In the UK the people (IE the electorate) are sovereign. They authorise their representatives (MP’s) to carry out a programme of policies that they approve of (laid out in the MP’s manifesto) by voting for them in an election. Under constitutional law, the Commons holds ultimate sovereignty (on behalf of and authorised by the electorate) and in a unitary state like the UK therefore, the HoC, and not the devolved legislatures, is the supreme sovereign body in the UK. Holyrood, the Welsh Assembly and Stormont (or the London Assembly for that matter) are NOT sovereign parliaments and the UK is a single (or unitary) country, not a ‘union of (sovereign) nations’. It is also important to note that, in a unitary state, as sovereignty ultimately lies with the central political power, such a state is a single country with constituent parts that pool their resources for  the common good and not a ‘union of sovereign nations’, because, as previously stated, sovereignty lies solely with the central political authority (the Commons in our case) and remains there, even after powers have been devolved to parts of that country.

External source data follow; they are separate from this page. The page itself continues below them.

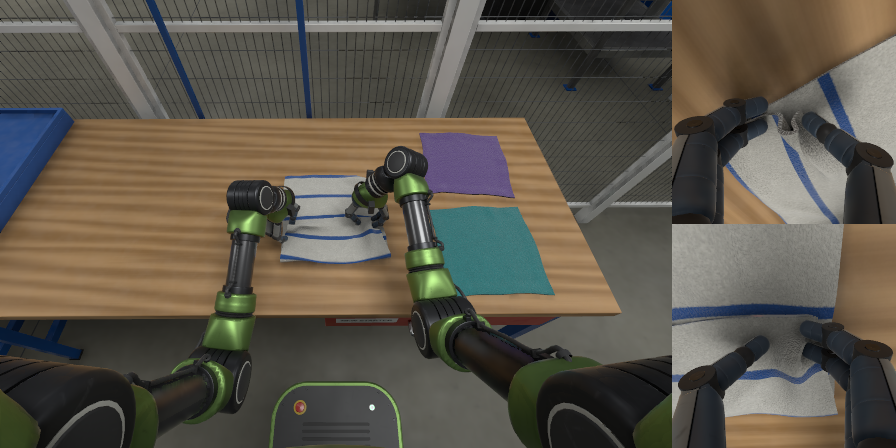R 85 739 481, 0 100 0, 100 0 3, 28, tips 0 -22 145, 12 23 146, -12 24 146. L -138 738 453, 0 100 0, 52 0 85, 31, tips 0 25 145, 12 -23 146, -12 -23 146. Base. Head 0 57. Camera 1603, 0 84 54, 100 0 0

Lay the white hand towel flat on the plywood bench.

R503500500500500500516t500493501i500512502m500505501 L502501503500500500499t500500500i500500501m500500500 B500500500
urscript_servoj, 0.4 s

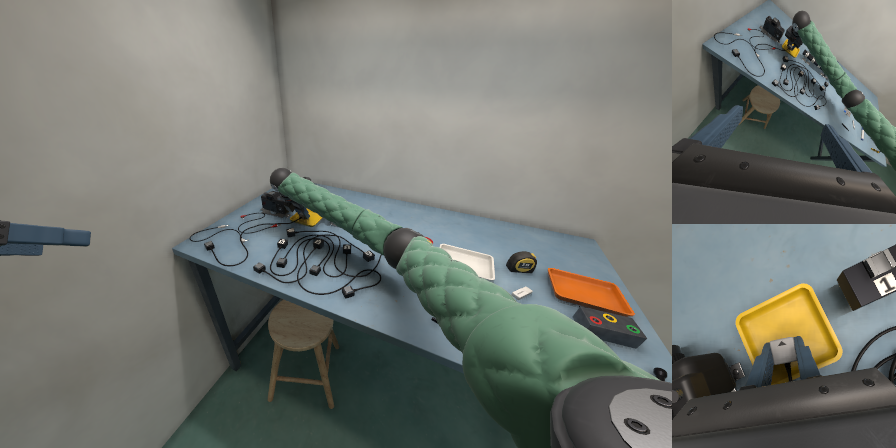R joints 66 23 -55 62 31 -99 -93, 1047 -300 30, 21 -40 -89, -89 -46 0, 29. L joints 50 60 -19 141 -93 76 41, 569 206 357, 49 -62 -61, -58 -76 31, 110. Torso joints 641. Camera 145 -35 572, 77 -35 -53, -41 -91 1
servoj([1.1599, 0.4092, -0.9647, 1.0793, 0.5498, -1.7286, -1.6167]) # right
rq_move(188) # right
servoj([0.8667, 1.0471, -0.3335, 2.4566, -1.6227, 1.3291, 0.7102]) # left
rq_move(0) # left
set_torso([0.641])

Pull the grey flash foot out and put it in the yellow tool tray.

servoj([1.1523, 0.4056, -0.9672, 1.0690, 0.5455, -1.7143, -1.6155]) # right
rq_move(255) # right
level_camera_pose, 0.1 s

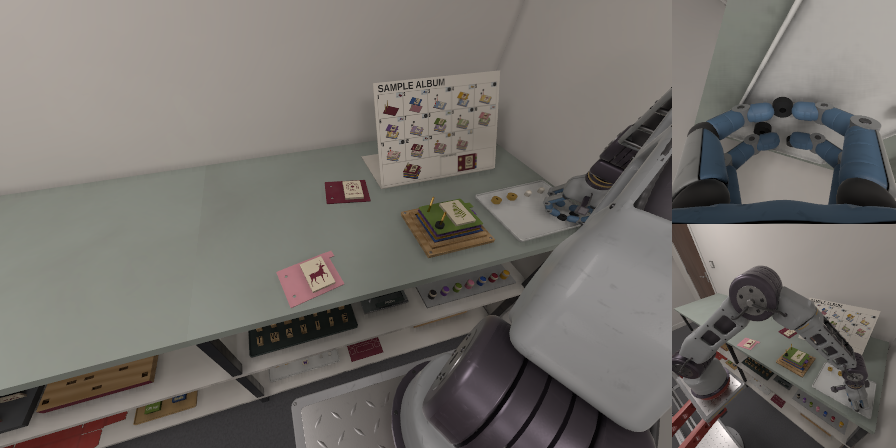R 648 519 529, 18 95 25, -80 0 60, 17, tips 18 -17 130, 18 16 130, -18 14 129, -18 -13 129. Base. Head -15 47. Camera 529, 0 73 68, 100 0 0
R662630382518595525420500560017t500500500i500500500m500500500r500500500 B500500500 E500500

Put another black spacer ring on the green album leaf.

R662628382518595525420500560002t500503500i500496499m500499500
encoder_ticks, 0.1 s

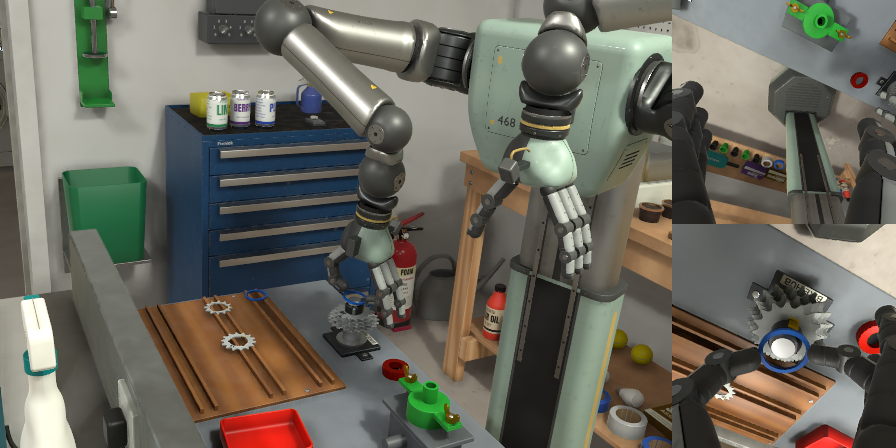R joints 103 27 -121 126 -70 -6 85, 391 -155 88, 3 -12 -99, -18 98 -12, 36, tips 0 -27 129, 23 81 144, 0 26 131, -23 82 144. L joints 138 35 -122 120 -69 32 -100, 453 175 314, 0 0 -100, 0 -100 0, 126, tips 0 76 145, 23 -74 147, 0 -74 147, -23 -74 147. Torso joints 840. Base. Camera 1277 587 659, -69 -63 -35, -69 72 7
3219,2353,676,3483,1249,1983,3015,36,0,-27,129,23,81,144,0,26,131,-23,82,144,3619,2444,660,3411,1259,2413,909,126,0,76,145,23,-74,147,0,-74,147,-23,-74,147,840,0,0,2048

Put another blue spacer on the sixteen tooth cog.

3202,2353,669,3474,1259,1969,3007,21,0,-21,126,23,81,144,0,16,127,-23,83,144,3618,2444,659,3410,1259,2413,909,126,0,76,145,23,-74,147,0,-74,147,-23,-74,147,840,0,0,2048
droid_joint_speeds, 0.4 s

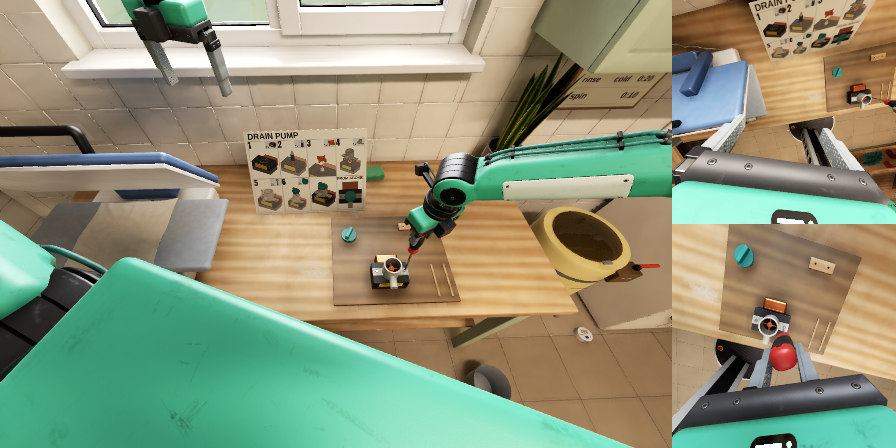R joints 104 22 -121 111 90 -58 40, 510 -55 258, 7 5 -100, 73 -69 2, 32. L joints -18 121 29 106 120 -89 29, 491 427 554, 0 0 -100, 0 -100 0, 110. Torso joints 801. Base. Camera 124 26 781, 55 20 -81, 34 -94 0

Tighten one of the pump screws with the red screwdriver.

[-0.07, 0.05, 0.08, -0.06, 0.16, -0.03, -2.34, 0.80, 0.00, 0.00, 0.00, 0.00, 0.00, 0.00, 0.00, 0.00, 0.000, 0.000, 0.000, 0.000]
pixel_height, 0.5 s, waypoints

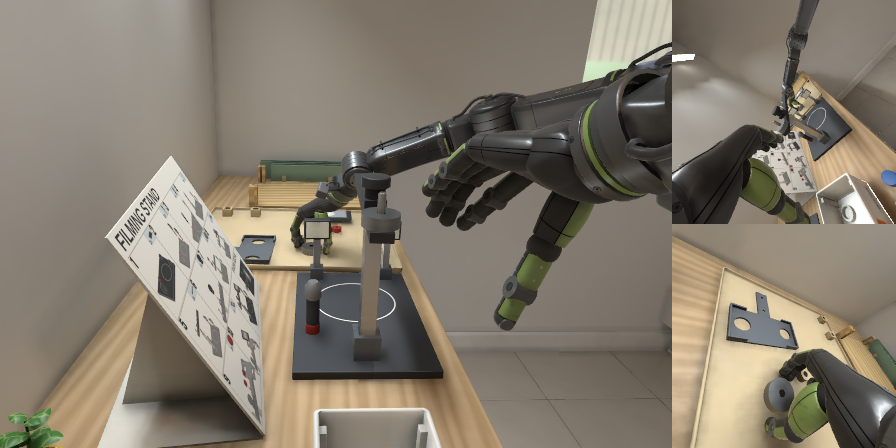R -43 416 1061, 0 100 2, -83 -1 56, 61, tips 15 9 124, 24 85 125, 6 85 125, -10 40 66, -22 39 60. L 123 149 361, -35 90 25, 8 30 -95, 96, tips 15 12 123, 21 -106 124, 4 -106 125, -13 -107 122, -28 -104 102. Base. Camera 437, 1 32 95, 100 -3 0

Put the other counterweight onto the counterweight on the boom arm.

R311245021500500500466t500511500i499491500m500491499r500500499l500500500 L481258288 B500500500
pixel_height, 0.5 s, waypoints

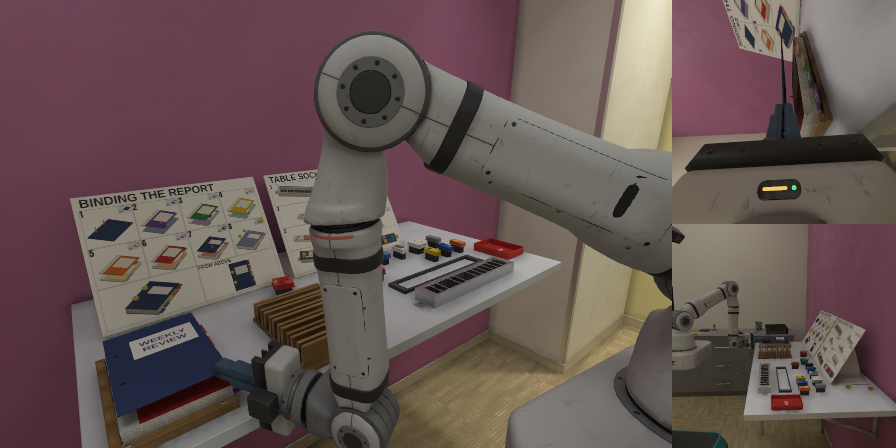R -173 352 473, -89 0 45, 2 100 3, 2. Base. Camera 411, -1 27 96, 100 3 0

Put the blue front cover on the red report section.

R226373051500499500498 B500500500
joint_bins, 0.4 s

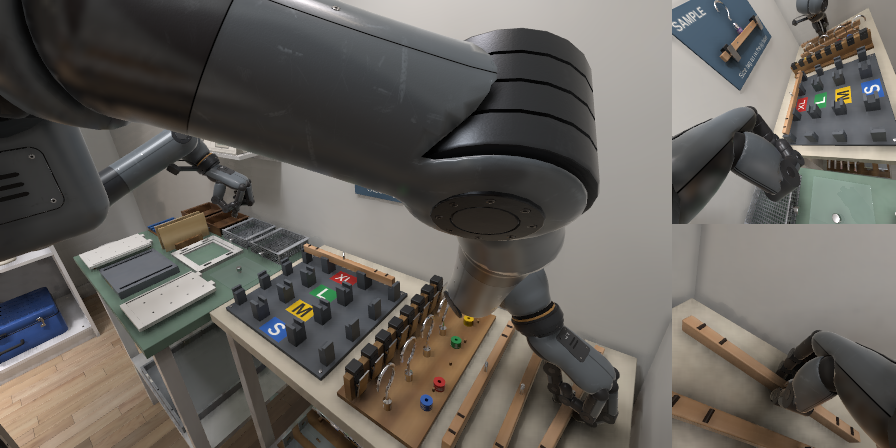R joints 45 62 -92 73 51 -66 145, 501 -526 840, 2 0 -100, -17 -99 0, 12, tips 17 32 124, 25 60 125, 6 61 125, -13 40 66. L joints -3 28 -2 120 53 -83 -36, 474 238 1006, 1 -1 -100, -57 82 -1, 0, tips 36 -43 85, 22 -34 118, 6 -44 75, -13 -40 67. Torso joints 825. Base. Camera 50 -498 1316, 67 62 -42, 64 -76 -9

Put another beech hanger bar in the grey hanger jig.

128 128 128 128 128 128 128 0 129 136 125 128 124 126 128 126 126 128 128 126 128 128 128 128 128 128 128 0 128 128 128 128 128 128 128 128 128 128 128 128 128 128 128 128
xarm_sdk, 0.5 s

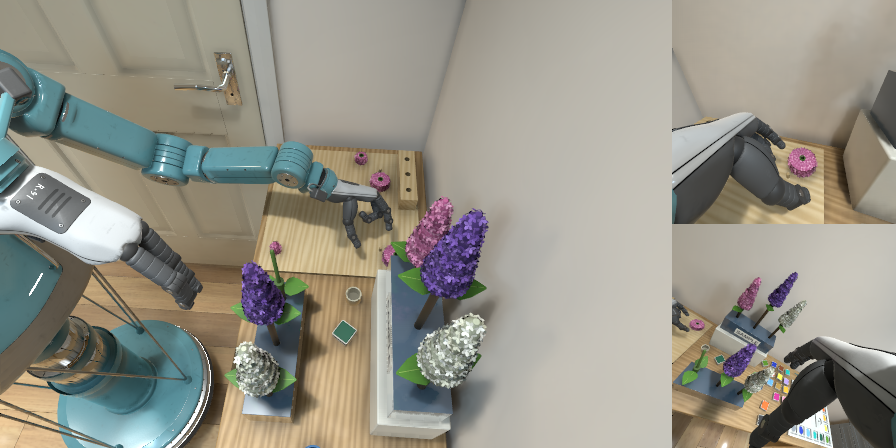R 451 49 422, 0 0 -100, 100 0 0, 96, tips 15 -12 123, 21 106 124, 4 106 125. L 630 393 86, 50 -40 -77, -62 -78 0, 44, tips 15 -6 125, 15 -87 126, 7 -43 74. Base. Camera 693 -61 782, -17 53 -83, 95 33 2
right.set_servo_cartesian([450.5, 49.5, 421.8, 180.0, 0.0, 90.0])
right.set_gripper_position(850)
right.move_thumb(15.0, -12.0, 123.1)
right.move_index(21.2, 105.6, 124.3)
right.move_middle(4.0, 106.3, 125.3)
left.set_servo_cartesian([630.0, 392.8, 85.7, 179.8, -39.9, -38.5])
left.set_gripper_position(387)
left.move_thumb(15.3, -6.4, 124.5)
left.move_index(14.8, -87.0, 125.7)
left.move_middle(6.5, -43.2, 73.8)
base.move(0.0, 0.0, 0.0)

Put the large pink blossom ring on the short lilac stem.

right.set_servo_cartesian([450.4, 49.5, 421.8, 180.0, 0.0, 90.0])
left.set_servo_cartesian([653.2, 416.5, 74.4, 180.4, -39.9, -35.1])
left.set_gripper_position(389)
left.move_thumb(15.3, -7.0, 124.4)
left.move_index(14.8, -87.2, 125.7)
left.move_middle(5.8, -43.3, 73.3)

In a unitary state, like the UK (IE a country in which there is a single political authority) ultimate sovereignty lies with the central power, in our case the House of Commons. That central authority can devolve any amount of power it chooses to any number of regions of itself, but ultimate sovereignty remains entirely with the central power, which can revoke, in part or full, those powers simply by repealing the Acts of Parliament that set up the devolved powers in the first place. There is absolutely no need under the UK Constitution for the House of Commons to seek or secure any kind of confirmatory vote from the electorate of the devolved region or from the devolved legislature before doing this (though in practice, this would be seen as undemocratic and heavy handed and a confirmatory vote would be sought by the HoC before doing such a thing.) The act of devolving powers to a region of itself in no way confers or transfers sovereignty to that devolved region (as is the case under federalism.)


The principle of the ultimate sovereignty of the House of Commons is confirmed even by the website of the Scottish Parliament, which states:


‘Under this system of devolution Scotland is still part of the United Kingdom and the UK Parliament in Westminster is sovereign (has ultimate power).’




We all live in a country called the United Kingdom of Great Britain and Northern Ireland.